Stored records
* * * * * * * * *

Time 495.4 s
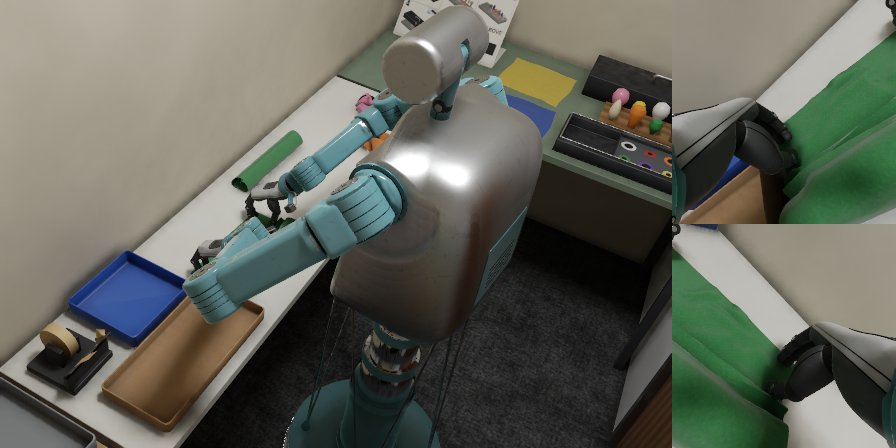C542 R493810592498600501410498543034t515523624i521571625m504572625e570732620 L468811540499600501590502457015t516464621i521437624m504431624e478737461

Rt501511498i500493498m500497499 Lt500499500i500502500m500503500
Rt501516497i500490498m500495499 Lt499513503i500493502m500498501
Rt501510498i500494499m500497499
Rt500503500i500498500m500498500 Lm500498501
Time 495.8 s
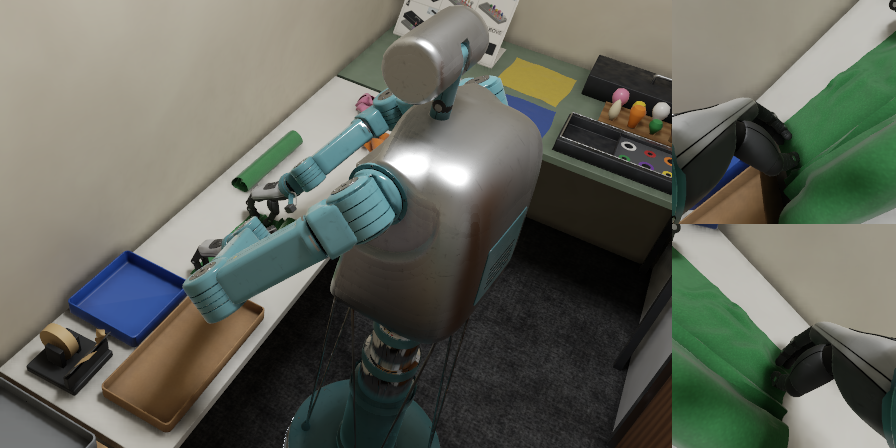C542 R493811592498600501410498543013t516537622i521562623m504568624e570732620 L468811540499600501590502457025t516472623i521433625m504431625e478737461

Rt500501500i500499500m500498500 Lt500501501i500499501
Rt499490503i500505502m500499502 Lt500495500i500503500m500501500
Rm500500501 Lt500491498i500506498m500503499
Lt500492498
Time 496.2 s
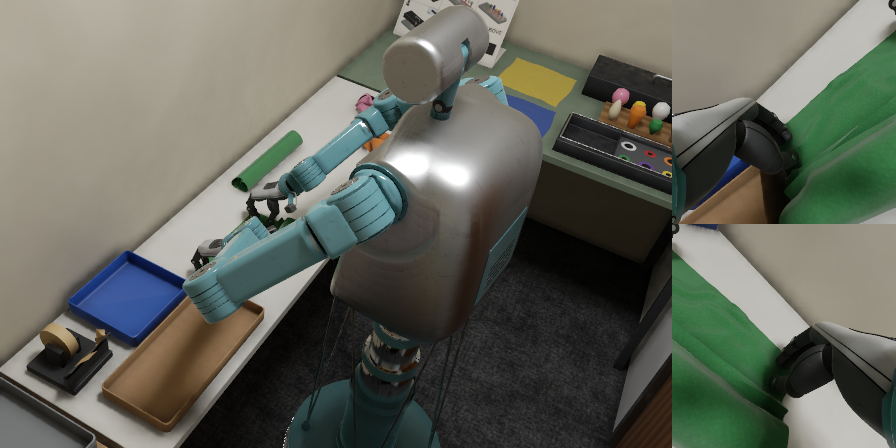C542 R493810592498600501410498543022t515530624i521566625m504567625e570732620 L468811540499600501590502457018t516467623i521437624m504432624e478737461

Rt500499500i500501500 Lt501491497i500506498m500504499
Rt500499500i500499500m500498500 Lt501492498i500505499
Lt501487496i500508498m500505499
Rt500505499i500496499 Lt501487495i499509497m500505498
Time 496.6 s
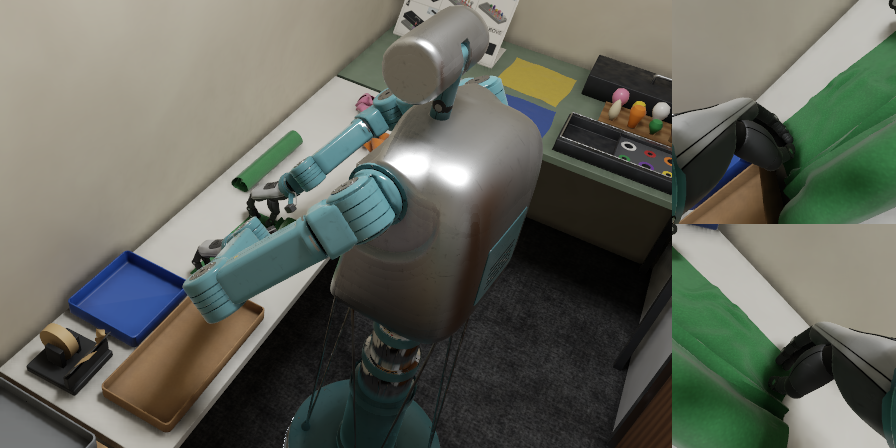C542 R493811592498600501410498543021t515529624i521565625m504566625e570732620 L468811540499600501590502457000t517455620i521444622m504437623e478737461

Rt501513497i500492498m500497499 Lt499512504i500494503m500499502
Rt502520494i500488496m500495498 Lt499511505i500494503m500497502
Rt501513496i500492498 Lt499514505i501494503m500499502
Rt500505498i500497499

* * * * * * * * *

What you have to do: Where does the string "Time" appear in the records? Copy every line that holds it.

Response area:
Time 495.4 s
Time 495.8 s
Time 496.2 s
Time 496.6 s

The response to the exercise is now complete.